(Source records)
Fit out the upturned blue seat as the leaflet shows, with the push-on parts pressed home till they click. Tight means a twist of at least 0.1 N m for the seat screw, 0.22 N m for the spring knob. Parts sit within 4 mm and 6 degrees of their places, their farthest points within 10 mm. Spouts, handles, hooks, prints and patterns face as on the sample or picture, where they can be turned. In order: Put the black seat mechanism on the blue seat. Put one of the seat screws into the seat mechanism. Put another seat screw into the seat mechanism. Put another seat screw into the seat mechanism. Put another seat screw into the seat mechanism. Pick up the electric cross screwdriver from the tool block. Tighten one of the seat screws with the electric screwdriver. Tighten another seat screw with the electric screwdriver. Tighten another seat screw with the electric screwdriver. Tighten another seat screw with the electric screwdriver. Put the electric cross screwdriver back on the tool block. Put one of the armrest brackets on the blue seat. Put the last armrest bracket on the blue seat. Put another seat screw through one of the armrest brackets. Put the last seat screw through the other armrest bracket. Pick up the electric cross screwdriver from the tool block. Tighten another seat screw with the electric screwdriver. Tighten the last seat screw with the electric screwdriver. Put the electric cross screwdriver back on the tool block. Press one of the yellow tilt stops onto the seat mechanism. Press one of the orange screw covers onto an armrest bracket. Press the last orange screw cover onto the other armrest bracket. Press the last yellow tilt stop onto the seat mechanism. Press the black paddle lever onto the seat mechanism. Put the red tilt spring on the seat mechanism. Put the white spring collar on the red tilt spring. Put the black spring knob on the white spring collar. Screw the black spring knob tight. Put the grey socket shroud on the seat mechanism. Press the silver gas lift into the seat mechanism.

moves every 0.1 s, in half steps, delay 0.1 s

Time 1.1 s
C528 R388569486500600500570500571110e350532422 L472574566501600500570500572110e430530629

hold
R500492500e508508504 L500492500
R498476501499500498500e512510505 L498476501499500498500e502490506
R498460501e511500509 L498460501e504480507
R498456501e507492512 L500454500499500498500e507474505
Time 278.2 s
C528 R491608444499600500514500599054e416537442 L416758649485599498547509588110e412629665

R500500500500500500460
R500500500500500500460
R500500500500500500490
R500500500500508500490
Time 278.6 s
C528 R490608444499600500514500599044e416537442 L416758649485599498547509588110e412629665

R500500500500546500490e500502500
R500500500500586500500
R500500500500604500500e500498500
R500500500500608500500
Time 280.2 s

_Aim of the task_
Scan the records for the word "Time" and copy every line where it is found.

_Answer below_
Time 1.1 s
Time 278.2 s
Time 278.6 s
Time 280.2 s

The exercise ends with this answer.